2.又新法就「犯罪所得」之沒收,已增訂第38條之1規定:「(第1項)犯罪所得,屬於犯罪行為人者,沒收之。但有特別規定者,依其規定。(第2項)犯罪行為人以外之自然人、法人或非法人團體,因下列情形之一取得犯罪所得者,亦同:一、明知他人違法行為而取得。二、因他人違法行為而無償或以顯不相當之對價取得。三、犯罪行為人為他人實行違法行為,他人因而取得。(第3項)前二項之沒收,於全部或一部不能沒收或不宜執行沒收時,追徵其價額。(第4項)第1項及第2項之犯罪所得,包括違法行為所得、其變得之物或財產上利益及其孳息。(第5項)犯罪所得已實際合法發還被害人者,不予宣告沒收或追徵。」。
3.扣案之水果刀1支、口罩1個,均係被告所有犯本案攜帶兇器強盜罪所用之物,業經被告供明在卷(本院卷第32頁),爰依修正後刑法第38條第2項前段規定併予宣告沒收。

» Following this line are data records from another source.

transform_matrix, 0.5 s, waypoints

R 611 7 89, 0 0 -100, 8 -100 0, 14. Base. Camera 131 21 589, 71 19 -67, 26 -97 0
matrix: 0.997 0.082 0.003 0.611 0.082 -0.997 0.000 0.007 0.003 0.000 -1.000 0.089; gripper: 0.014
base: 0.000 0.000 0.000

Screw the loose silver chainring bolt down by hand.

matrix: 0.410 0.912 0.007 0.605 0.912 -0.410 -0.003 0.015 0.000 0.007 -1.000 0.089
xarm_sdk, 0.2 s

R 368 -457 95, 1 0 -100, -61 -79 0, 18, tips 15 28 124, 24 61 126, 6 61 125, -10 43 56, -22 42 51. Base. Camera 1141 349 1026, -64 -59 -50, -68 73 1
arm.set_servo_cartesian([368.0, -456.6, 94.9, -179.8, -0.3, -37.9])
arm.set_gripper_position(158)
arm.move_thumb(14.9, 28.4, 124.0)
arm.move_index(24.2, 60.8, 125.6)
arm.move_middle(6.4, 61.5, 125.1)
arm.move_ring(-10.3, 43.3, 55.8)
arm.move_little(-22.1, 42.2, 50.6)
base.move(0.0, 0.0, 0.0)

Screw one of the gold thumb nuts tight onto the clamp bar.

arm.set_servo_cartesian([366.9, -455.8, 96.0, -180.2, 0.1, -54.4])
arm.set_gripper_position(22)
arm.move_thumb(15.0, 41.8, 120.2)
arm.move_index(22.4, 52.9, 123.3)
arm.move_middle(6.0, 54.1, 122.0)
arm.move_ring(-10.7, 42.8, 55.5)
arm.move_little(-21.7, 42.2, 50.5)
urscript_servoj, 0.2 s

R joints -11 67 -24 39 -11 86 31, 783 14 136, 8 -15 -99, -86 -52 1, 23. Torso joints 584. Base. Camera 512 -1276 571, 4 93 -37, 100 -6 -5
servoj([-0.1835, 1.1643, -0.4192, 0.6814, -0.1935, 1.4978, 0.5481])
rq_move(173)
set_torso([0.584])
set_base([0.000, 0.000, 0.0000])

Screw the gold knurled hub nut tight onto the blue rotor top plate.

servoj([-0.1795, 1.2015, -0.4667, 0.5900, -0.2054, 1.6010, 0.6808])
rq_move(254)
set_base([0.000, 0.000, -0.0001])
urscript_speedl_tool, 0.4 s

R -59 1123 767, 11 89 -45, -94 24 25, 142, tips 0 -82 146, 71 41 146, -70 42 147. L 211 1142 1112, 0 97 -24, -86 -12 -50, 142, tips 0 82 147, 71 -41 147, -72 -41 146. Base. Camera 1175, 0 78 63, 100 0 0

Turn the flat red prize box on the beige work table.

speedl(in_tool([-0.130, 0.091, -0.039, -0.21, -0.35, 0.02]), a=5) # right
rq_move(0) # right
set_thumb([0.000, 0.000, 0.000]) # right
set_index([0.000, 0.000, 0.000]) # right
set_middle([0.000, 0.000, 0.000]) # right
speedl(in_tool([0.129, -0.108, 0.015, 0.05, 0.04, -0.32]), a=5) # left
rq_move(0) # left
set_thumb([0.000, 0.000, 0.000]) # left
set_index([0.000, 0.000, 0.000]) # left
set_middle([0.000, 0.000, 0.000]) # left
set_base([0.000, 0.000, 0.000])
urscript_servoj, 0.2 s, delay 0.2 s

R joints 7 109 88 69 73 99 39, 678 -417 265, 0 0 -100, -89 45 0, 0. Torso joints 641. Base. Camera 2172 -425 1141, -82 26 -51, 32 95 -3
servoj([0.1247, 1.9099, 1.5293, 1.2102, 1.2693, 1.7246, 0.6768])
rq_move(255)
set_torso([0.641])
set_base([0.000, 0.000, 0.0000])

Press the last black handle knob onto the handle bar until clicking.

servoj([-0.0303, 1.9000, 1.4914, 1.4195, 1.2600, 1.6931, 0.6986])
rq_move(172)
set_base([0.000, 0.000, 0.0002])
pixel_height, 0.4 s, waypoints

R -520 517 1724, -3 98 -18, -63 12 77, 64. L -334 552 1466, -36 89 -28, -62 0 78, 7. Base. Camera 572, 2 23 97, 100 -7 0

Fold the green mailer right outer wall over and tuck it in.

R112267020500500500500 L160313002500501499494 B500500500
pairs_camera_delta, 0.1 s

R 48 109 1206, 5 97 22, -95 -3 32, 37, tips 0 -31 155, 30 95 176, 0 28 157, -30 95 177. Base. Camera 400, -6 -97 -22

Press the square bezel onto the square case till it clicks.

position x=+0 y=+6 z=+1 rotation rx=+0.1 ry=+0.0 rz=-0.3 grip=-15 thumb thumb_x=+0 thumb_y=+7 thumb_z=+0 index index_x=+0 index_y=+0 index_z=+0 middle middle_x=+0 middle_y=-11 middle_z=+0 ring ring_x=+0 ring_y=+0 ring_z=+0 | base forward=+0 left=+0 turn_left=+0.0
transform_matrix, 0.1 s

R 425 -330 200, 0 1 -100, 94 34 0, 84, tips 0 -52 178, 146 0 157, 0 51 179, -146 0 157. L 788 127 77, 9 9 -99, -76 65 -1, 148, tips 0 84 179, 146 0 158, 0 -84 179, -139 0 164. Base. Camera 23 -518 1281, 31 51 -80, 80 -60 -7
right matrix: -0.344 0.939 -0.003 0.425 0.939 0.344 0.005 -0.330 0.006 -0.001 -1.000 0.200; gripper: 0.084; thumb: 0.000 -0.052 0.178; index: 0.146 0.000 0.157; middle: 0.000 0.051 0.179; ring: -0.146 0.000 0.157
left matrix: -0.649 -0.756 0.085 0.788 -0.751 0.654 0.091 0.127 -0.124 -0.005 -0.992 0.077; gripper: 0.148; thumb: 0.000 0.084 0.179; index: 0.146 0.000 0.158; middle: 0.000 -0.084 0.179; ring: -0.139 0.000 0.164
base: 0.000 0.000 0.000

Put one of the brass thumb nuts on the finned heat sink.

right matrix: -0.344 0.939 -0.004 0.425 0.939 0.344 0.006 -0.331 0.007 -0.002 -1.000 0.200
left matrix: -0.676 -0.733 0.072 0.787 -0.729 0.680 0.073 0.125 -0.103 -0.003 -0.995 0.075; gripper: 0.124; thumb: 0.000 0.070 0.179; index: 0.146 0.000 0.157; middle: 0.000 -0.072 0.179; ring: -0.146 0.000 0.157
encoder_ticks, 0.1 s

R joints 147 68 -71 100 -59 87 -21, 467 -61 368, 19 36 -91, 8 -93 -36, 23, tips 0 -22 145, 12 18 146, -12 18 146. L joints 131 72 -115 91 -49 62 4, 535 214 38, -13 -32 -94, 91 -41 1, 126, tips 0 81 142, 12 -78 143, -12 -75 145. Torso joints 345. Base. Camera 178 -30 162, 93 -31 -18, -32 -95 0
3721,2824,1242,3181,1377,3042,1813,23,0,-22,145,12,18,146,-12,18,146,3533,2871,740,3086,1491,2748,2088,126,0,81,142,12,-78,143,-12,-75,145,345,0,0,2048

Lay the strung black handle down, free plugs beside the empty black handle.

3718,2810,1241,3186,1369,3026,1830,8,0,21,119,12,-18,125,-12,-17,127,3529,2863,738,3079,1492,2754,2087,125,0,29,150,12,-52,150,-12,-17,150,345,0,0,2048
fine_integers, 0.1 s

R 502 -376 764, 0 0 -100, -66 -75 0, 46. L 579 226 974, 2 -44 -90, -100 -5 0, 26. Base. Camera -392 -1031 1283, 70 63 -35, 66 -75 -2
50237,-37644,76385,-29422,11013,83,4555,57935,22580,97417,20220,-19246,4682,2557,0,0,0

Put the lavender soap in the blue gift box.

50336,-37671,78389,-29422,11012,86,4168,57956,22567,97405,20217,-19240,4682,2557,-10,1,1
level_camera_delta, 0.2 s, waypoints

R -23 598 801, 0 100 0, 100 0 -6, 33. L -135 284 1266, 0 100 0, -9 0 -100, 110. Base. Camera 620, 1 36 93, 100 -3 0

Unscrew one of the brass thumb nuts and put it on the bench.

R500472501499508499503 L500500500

4.查本案被告強盜所得之現金491元、乙○○國民身分證1張、紅色小布包1個、上開平板電腦1臺等物,均已發還告訴人即被害人乙○○,此有前開贓物認領保管單足憑(偵卷第27頁),則上開犯罪所得既已實際合法發還被害人,爰不予宣告沒收,附此敘明。
四、適用之法律:
(一)刑事訴訟法第299條第1項前段。
(二)刑法第2條第2項、第330條、第59條、第38條第2項前段,判決如主文。
本案經檢察官丙○○到庭執行職務。
中華民國105年8月31日
刑事第三庭審判長法官高思大
法官湯有朋法官丁智慧以上正本證明與原本無異。
如不服本判決應於收受判決後10日內向本院提出上訴書狀,並應敘述具體理由;其未敘述上訴理由者,應於上訴期間屆滿後20日內向本院補提理由書(均須按他造當事人之人數附繕本)「切勿逕送上級法院」。
書記官孫超凡中華民國105年8月31日附錄本案論罪科刑法條全文:
中華民國刑法第330條第1項犯強盜罪而有第321條第1項各款情形之一者,處7年以上有期徒刑。